My friend Steven, an Iowan I met at L'Abri, posed these questions (or something similar) to me last night as we resorted to facebook chat to wish one another a good night.  Gone were free Monday evenings when we would all gallivant in separate groups down to the Greatham Inn, only to reconvene on large leather couches next to the fireplace where the owners always kept the flames ablaze.  Or a different type of Monday evening when I was able to steal just one friend and sneak away to the pub to learn more about one another without the presence of thirty others to distract us.

"Was it real?"  Did I really go to England?  Did I really spend three months hoarding time and space in hopes that it could last just a little bit longer, that I could hold on to a different view of living, one that cursed modernity and embraced community?  These words I now cling to among others: boundaries, delayed gratification, reality, the present moment, cynicism, idealism, goodness and what is good?  I find myself making jokes in my head about Jim Paul, Andrew Fellows, Stefan Lindhom, even Scott Peck and Martin Buber.  I wonder what a lunch discussion would look like today: who would make the meal?  Would it be Marta with her Hungarian dishes--so good we stole helpings for other students?  Who would ask the question?  Wesley?  Helen?  A different member of the council of the brains?  Would we argue or agree?  Speak or sit in silence?  And why do I all of a sudden feel that every statement should be transformed with this little mark: "?"

Today I will have been home for a month.  And I have spent much of it in shock, mourning, really, this loss.  Recognizing that part of my reality, now, is allowing myself to do that.  

"You are REAL!  And we were REALLY there!"  
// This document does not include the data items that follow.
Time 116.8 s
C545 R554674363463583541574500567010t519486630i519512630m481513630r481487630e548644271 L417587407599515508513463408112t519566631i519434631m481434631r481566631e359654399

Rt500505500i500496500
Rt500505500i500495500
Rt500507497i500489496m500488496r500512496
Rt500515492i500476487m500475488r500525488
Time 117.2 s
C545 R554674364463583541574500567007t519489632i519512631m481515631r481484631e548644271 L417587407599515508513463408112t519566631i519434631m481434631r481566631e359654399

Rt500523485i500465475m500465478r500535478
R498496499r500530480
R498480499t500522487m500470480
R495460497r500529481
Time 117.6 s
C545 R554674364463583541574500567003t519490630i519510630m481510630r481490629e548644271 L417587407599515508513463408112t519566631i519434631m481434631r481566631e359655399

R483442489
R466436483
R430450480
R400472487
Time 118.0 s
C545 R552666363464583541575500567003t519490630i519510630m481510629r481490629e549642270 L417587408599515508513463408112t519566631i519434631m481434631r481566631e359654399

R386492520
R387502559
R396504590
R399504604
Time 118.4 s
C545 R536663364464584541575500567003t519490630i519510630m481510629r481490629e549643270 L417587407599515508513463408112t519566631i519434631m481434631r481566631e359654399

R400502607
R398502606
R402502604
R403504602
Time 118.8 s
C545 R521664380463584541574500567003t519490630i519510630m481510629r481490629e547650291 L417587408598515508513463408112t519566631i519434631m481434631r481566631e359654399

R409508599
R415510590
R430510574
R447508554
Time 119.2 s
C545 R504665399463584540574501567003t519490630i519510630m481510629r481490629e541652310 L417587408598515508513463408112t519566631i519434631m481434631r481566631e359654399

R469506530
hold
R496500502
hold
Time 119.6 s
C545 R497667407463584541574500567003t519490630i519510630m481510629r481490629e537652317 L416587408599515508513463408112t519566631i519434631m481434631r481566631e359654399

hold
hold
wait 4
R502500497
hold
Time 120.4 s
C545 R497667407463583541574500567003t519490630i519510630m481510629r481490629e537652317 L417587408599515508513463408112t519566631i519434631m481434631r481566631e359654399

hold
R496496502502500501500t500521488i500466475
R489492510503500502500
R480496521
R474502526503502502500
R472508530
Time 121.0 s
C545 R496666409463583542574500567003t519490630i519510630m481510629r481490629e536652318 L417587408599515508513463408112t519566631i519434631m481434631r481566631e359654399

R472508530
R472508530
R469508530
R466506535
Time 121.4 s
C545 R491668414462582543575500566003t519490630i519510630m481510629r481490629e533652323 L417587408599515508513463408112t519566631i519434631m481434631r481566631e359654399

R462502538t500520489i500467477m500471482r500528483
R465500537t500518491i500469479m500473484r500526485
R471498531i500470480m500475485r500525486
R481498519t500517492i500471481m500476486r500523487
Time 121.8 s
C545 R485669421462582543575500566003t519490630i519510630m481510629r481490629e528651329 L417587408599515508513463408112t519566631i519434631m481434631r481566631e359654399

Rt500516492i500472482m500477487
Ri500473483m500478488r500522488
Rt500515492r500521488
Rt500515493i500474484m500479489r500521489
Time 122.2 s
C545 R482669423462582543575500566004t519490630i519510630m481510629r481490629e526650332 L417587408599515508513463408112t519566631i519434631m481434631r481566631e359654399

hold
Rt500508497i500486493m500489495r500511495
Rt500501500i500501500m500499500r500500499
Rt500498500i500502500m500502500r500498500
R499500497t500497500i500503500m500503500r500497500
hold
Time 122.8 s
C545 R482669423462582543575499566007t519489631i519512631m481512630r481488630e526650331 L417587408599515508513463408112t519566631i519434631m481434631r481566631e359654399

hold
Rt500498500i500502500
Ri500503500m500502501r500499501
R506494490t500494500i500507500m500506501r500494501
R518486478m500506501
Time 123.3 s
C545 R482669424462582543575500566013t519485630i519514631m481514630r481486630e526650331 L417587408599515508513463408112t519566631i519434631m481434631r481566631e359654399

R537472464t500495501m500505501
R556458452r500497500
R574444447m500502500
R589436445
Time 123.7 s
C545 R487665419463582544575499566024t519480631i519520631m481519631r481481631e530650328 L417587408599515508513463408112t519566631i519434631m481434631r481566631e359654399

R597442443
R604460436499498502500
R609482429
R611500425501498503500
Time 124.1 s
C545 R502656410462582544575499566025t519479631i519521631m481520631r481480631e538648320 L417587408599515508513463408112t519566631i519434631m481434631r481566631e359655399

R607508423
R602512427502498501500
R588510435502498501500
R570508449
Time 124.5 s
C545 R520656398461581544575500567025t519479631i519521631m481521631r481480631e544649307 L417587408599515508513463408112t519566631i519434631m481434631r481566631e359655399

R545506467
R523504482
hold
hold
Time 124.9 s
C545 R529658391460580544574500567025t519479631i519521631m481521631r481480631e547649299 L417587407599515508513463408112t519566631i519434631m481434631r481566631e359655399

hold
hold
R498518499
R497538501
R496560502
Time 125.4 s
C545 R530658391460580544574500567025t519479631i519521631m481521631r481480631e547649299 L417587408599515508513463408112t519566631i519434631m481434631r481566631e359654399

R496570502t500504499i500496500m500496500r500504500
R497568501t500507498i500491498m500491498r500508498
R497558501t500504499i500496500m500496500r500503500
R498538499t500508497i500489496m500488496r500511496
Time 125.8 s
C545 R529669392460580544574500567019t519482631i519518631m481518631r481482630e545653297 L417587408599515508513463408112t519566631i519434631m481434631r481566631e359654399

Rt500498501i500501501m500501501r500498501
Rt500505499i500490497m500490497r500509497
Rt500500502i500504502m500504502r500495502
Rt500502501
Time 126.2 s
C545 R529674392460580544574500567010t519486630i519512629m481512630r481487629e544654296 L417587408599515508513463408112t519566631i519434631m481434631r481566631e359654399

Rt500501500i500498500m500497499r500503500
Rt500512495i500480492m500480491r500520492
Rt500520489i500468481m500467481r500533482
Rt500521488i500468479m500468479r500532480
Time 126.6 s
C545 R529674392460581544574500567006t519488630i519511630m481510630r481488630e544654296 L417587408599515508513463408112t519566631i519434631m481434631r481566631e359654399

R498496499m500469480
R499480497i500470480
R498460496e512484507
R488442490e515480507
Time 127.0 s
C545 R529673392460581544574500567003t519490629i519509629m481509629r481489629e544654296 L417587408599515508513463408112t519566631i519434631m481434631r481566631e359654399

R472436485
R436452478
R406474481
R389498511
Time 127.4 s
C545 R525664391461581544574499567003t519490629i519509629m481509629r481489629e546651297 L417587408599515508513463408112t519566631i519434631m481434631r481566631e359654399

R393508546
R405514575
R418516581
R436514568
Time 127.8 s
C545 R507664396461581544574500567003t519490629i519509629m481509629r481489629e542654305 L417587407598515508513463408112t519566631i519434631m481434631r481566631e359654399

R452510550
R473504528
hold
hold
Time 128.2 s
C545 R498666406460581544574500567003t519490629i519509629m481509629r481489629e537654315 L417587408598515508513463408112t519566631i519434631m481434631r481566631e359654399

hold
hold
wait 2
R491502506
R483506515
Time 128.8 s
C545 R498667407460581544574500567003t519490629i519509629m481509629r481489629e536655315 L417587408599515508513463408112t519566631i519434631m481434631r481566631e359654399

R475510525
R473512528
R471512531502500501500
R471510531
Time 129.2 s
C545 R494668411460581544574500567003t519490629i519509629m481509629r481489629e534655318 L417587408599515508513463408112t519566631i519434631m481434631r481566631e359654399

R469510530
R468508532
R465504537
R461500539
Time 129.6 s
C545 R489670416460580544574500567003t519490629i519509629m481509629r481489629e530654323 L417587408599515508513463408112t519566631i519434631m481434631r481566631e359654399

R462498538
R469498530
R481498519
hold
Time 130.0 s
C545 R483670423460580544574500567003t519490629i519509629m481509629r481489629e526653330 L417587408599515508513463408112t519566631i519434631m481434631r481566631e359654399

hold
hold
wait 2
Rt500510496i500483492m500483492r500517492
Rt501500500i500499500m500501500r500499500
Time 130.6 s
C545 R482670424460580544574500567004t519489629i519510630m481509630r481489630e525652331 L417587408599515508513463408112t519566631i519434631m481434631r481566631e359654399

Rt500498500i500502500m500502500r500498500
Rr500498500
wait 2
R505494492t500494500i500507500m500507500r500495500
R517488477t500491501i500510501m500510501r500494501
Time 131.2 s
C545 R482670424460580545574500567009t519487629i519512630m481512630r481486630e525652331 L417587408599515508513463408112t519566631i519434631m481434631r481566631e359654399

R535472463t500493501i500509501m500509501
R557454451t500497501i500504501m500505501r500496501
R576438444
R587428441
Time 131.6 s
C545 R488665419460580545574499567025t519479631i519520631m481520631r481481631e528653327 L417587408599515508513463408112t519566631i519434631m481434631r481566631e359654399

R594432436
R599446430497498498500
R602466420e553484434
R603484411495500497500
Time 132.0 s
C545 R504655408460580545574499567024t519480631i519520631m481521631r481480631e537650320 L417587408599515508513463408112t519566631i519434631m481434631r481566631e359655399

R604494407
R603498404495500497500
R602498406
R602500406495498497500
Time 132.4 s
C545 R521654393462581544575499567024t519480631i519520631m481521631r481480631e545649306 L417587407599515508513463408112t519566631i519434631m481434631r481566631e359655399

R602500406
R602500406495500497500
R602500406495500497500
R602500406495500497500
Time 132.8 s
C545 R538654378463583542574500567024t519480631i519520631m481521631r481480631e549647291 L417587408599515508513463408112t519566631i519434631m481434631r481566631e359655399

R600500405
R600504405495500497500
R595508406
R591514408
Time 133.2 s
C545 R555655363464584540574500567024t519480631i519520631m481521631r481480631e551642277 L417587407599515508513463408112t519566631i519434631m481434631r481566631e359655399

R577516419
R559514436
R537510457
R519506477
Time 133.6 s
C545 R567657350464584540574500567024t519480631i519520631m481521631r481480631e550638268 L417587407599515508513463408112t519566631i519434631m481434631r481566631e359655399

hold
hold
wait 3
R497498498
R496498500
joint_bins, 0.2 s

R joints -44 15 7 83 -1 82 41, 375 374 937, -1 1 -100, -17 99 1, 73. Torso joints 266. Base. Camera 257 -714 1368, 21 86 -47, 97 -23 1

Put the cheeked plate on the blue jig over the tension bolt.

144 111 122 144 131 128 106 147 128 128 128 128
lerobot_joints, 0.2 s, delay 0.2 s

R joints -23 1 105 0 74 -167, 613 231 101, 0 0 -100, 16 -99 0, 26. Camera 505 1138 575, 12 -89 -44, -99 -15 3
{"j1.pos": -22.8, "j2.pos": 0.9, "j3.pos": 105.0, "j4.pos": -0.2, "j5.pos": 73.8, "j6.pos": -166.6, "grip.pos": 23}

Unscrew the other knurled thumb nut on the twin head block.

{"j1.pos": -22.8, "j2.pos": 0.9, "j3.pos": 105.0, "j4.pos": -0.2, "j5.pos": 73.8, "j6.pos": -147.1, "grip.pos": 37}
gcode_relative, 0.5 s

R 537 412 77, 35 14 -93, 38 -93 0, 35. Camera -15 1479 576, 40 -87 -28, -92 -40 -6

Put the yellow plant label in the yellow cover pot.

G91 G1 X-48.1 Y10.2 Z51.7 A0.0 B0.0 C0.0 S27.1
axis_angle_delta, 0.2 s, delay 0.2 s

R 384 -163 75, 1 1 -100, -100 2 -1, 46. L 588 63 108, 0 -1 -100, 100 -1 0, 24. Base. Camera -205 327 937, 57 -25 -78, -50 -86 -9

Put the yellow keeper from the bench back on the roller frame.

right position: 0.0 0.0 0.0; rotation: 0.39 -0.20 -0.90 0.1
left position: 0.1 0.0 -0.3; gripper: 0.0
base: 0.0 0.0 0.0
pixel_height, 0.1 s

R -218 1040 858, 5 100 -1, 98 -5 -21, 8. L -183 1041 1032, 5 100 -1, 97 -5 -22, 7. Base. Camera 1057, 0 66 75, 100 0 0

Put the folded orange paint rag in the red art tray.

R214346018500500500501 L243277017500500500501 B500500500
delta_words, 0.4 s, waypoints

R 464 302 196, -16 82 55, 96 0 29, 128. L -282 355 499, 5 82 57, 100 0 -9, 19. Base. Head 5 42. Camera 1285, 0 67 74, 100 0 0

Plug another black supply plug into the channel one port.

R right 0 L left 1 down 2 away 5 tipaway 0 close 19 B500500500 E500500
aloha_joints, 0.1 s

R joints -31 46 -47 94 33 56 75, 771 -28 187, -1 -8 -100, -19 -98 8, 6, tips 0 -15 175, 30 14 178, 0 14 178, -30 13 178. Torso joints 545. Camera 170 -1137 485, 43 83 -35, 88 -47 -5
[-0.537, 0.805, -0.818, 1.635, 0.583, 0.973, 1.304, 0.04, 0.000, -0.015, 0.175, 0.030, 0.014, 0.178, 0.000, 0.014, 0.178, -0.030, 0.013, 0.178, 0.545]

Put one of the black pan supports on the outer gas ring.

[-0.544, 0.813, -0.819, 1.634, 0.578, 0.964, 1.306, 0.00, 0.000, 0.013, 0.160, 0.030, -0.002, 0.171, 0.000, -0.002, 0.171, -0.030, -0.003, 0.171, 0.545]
I typed these statements to Steven, assuring him that what we experienced has not been left in England, both of us agreeing that all of it now permeates who we are at this very moment.  And we are able to remember, able to show gratitude to the memories we now share with one another and with so many other dear and precious friends.  

Every time I wake up I move one day farther from my time at L'Abri, but I am okay with this.  Because each day is full of its own beauty and its own pain.  I'm grateful that three months have helped me better understand how to cope with it all, how to view it in a healthful and real manner.